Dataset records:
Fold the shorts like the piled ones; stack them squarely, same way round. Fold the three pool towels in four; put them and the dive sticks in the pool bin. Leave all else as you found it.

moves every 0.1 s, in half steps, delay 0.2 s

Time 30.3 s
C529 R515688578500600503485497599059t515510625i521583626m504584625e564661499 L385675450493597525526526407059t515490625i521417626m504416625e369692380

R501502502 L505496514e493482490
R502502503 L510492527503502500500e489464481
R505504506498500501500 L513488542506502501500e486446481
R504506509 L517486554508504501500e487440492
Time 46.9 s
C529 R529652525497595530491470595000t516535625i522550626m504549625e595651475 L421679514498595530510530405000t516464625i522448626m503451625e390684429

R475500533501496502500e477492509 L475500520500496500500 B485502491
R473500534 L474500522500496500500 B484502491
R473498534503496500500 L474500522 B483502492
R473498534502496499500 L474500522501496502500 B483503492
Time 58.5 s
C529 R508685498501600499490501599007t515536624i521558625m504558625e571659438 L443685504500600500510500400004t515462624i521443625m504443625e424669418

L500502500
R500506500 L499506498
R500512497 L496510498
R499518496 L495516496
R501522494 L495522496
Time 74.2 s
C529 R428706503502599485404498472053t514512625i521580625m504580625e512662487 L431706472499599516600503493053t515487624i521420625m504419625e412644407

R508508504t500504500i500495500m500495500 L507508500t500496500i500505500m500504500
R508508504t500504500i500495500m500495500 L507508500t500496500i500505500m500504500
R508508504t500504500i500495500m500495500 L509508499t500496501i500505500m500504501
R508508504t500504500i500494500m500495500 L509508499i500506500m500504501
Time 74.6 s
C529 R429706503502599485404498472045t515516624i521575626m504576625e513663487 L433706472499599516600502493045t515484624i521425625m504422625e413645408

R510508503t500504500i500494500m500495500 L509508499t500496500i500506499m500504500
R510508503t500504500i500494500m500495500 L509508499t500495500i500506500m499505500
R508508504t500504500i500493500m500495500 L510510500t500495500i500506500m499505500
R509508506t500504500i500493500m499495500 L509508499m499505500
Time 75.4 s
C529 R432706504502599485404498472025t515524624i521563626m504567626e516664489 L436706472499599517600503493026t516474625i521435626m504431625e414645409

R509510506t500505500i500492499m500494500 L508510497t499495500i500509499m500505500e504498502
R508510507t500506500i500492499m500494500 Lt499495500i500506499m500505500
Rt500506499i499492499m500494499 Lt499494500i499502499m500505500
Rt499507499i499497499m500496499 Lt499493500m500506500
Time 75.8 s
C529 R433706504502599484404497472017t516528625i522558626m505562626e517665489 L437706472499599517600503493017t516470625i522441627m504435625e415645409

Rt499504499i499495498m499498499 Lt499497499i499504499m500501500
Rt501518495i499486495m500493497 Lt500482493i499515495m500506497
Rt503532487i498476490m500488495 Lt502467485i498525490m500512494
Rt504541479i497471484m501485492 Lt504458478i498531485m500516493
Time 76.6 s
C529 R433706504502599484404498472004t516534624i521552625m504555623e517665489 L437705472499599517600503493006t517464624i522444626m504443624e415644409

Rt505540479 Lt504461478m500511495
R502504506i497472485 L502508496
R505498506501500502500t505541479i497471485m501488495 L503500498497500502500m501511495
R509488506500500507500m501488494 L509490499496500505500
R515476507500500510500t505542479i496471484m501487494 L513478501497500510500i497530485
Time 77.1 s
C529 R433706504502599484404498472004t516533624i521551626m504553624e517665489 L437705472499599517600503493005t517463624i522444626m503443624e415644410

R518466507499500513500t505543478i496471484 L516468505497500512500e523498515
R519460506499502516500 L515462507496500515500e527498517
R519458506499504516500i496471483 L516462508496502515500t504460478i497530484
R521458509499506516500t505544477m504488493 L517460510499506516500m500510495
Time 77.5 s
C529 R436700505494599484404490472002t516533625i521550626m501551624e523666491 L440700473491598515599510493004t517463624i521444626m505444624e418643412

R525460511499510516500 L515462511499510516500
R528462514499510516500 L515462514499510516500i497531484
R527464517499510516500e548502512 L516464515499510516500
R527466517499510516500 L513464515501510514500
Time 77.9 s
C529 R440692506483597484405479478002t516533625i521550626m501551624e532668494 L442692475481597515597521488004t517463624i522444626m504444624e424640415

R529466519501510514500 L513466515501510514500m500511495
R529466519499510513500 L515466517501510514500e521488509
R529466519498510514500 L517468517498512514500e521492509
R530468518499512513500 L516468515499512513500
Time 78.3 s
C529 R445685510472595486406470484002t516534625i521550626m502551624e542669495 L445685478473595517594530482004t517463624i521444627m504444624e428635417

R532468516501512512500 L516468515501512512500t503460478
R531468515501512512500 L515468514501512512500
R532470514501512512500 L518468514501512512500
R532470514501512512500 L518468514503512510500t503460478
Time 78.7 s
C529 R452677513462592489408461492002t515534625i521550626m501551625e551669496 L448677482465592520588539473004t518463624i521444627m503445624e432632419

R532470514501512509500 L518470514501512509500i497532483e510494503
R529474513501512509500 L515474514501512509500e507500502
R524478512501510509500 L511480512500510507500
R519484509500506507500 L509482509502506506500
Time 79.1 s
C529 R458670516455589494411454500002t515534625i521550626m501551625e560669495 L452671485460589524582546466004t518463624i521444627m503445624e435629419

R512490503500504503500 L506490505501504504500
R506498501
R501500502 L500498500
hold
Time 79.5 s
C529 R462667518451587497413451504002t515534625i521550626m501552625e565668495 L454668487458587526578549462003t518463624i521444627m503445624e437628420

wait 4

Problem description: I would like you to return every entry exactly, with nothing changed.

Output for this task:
Fold the shorts like the piled ones; stack them squarely, same way round. Fold the three pool towels in four; put them and the dive sticks in the pool bin. Leave all else as you found it.

moves every 0.1 s, in half steps, delay 0.2 s

Time 30.3 s
C529 R515688578500600503485497599059t515510625i521583626m504584625e564661499 L385675450493597525526526407059t515490625i521417626m504416625e369692380

R501502502 L505496514e493482490
R502502503 L510492527503502500500e489464481
R505504506498500501500 L513488542506502501500e486446481
R504506509 L517486554508504501500e487440492
Time 46.9 s
C529 R529652525497595530491470595000t516535625i522550626m504549625e595651475 L421679514498595530510530405000t516464625i522448626m503451625e390684429

R475500533501496502500e477492509 L475500520500496500500 B485502491
R473500534 L474500522500496500500 B484502491
R473498534503496500500 L474500522 B483502492
R473498534502496499500 L474500522501496502500 B483503492
Time 58.5 s
C529 R508685498501600499490501599007t515536624i521558625m504558625e571659438 L443685504500600500510500400004t515462624i521443625m504443625e424669418

L500502500
R500506500 L499506498
R500512497 L496510498
R499518496 L495516496
R501522494 L495522496
Time 74.2 s
C529 R428706503502599485404498472053t514512625i521580625m504580625e512662487 L431706472499599516600503493053t515487624i521420625m504419625e412644407

R508508504t500504500i500495500m500495500 L507508500t500496500i500505500m500504500
R508508504t500504500i500495500m500495500 L507508500t500496500i500505500m500504500
R508508504t500504500i500495500m500495500 L509508499t500496501i500505500m500504501
R508508504t500504500i500494500m500495500 L509508499i500506500m500504501
Time 74.6 s
C529 R429706503502599485404498472045t515516624i521575626m504576625e513663487 L433706472499599516600502493045t515484624i521425625m504422625e413645408

R510508503t500504500i500494500m500495500 L509508499t500496500i500506499m500504500
R510508503t500504500i500494500m500495500 L509508499t500495500i500506500m499505500
R508508504t500504500i500493500m500495500 L510510500t500495500i500506500m499505500
R509508506t500504500i500493500m499495500 L509508499m499505500
Time 75.4 s
C529 R432706504502599485404498472025t515524624i521563626m504567626e516664489 L436706472499599517600503493026t516474625i521435626m504431625e414645409

R509510506t500505500i500492499m500494500 L508510497t499495500i500509499m500505500e504498502
R508510507t500506500i500492499m500494500 Lt499495500i500506499m500505500
Rt500506499i499492499m500494499 Lt499494500i499502499m500505500
Rt499507499i499497499m500496499 Lt499493500m500506500
Time 75.8 s
C529 R433706504502599484404497472017t516528625i522558626m505562626e517665489 L437706472499599517600503493017t516470625i522441627m504435625e415645409

Rt499504499i499495498m499498499 Lt499497499i499504499m500501500
Rt501518495i499486495m500493497 Lt500482493i499515495m500506497
Rt503532487i498476490m500488495 Lt502467485i498525490m500512494
Rt504541479i497471484m501485492 Lt504458478i498531485m500516493
Time 76.6 s
C529 R433706504502599484404498472004t516534624i521552625m504555623e517665489 L437705472499599517600503493006t517464624i522444626m504443624e415644409

Rt505540479 Lt504461478m500511495
R502504506i497472485 L502508496
R505498506501500502500t505541479i497471485m501488495 L503500498497500502500m501511495
R509488506500500507500m501488494 L509490499496500505500
R515476507500500510500t505542479i496471484m501487494 L513478501497500510500i497530485
Time 77.1 s
C529 R433706504502599484404498472004t516533624i521551626m504553624e517665489 L437705472499599517600503493005t517463624i522444626m503443624e415644410

R518466507499500513500t505543478i496471484 L516468505497500512500e523498515
R519460506499502516500 L515462507496500515500e527498517
R519458506499504516500i496471483 L516462508496502515500t504460478i497530484
R521458509499506516500t505544477m504488493 L517460510499506516500m500510495
Time 77.5 s
C529 R436700505494599484404490472002t516533625i521550626m501551624e523666491 L440700473491598515599510493004t517463624i521444626m505444624e418643412

R525460511499510516500 L515462511499510516500
R528462514499510516500 L515462514499510516500i497531484
R527464517499510516500e548502512 L516464515499510516500
R527466517499510516500 L513464515501510514500
Time 77.9 s
C529 R440692506483597484405479478002t516533625i521550626m501551624e532668494 L442692475481597515597521488004t517463624i522444626m504444624e424640415

R529466519501510514500 L513466515501510514500m500511495
R529466519499510513500 L515466517501510514500e521488509
R529466519498510514500 L517468517498512514500e521492509
R530468518499512513500 L516468515499512513500
Time 78.3 s
C529 R445685510472595486406470484002t516534625i521550626m502551624e542669495 L445685478473595517594530482004t517463624i521444627m504444624e428635417

R532468516501512512500 L516468515501512512500t503460478
R531468515501512512500 L515468514501512512500
R532470514501512512500 L518468514501512512500
R532470514501512512500 L518468514503512510500t503460478
Time 78.7 s
C529 R452677513462592489408461492002t515534625i521550626m501551625e551669496 L448677482465592520588539473004t518463624i521444627m503445624e432632419

R532470514501512509500 L518470514501512509500i497532483e510494503
R529474513501512509500 L515474514501512509500e507500502
R524478512501510509500 L511480512500510507500
R519484509500506507500 L509482509502506506500
Time 79.1 s
C529 R458670516455589494411454500002t515534625i521550626m501551625e560669495 L452671485460589524582546466004t518463624i521444627m503445624e435629419

R512490503500504503500 L506490505501504504500
R506498501
R501500502 L500498500
hold
Time 79.5 s
C529 R462667518451587497413451504002t515534625i521550626m501552625e565668495 L454668487458587526578549462003t518463624i521444627m503445624e437628420

wait 4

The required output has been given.